What better way to start the end-of-the-week post than with that most loveable of odd couples, Werner Herzog and Klaus Kinski? Definitely the guys you want to have with you if you need to build an opera house in the Amazon. Make sure not to miss Alan’s Six Damn Fine Degrees post on Fitzcarraldo!

Another of the week’s posts about an unmissable film is Matt’s latest in his series on Federico Fellini. If you haven’t seen it already, do put Nights of Cabiria on your list!

And what else is there on offer in trailer land?

Mege: Why? Why? Why does Jonathan Glazer‘s Sexy Beast need a prequel? Characters, when they are well-written, spring to life within minutes. And Jonathan Glazer may have a limited output, but has not yet made even a mediocre movie. So why did they think a series with second-tier actors would be the way to go? What does the series have to add to the story or to the atmosphere?

Sam: My anticipation of Ripley has sharply increased since talking to Matt just recently about all Tom Ripley film adaptations, from Plein Soleil to Ripley’s Game, and now this teaser trailer dropping: Andrew Scott is taking over Patricia Highsmith’a famous character in this belated miniseries, now to be released on Netflix, with Johnny Flynn playing first victim Dickie Greenleaf and Dakota Fanning starring as Marge Sherwood, the woman who becomes increasingly suspicious of Tom’s doings. Director Steven Zaillian (screenwriter of Moneyball and The Irishman) present a starkly black-and-white vision of Ripley scheming, imitating and sleuthing in the dark corners and alleys of Venice, Rome and Naples, only to make the Italian sun-kissed shores look all the more blinding and delirious. How far will Ripley’s tale go? Hopefully far beyond the first novel and to his later cold professionalism between France, West Germany and England — Andrew Scott would certainly be perfect casting then!
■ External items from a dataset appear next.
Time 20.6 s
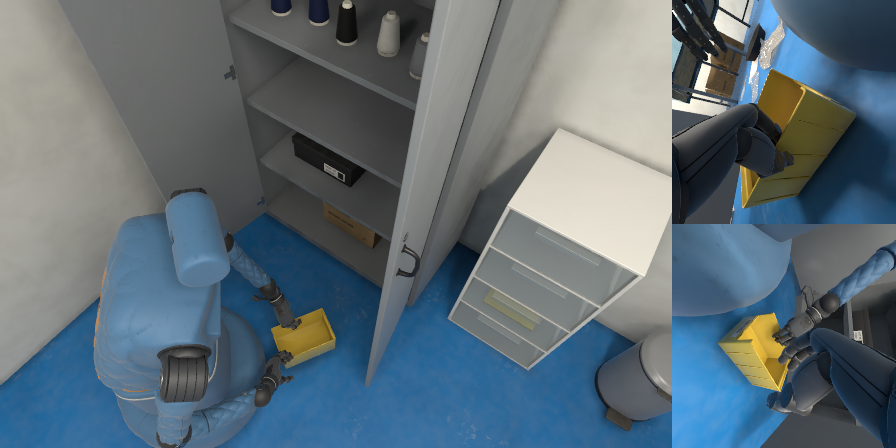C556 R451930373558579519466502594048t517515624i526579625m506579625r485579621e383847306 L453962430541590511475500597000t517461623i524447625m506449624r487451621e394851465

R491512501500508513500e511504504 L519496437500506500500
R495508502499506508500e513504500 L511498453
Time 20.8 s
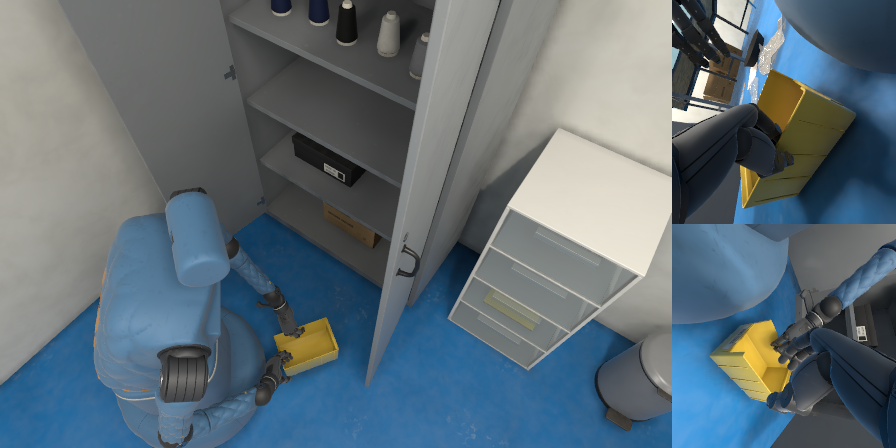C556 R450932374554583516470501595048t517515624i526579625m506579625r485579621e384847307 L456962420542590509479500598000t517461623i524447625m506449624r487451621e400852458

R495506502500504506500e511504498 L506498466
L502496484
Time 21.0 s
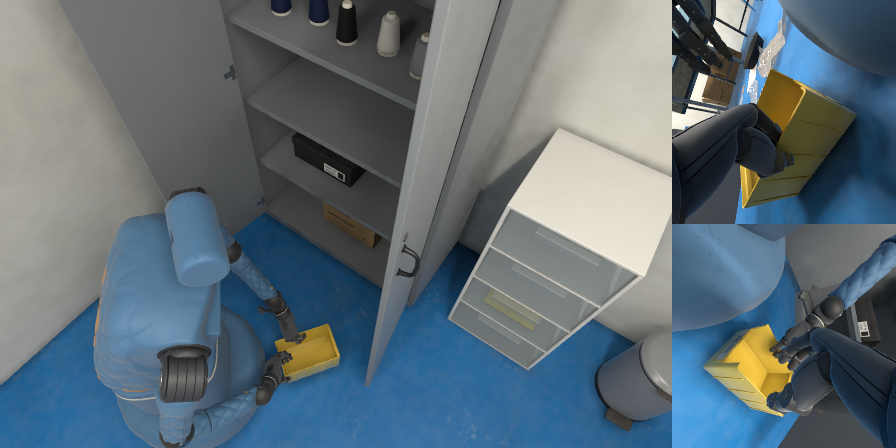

Matt:Whether backward or forward, I bounced right off of Tenet when it came out. Is this perhaps the time to give it a second chance? (I hear we do these regularly here at A Damn Fine Cup of Culture.) I know that regular guest and damn fine friend of the site, Dan Thron (of Martini Giant) didn’t like it all that much at first and now loves it – and there are definitely worse recommendations for a film than that.